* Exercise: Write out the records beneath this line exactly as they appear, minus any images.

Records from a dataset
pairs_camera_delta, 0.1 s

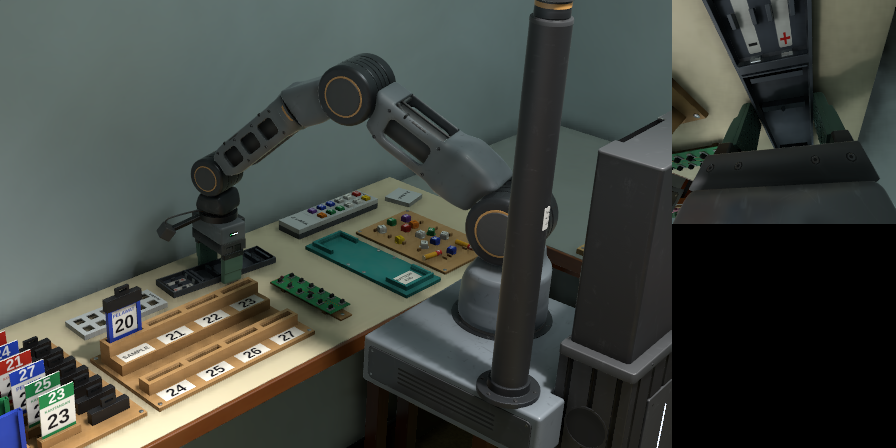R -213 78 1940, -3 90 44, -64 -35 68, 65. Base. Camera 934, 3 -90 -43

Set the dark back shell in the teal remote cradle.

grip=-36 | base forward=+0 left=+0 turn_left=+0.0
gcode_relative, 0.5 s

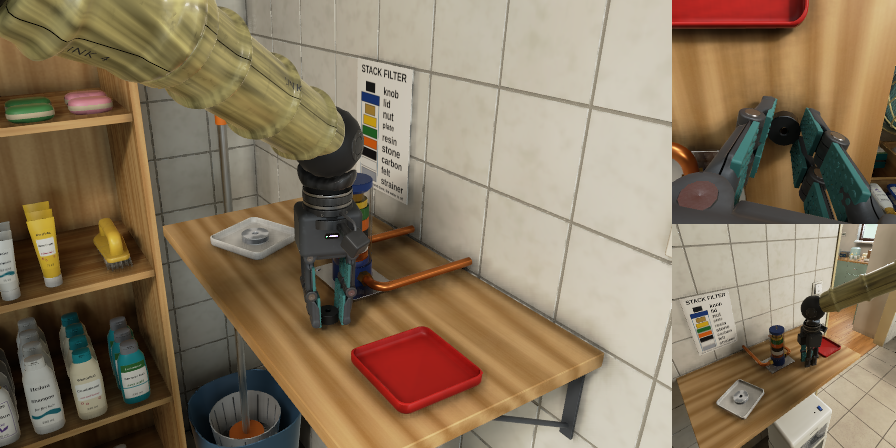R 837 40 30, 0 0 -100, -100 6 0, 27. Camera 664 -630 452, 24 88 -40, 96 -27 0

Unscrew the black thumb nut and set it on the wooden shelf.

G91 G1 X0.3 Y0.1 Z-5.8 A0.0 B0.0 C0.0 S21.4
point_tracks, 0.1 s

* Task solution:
pairs_camera_delta, 0.1 s

R -213 78 1940, -3 90 44, -64 -35 68, 65. Base. Camera 934, 3 -90 -43

Set the dark back shell in the teal remote cradle.

grip=-36 | base forward=+0 left=+0 turn_left=+0.0
gcode_relative, 0.5 s

R 837 40 30, 0 0 -100, -100 6 0, 27. Camera 664 -630 452, 24 88 -40, 96 -27 0

Unscrew the black thumb nut and set it on the wooden shelf.

G91 G1 X0.3 Y0.1 Z-5.8 A0.0 B0.0 C0.0 S21.4
point_tracks, 0.1 s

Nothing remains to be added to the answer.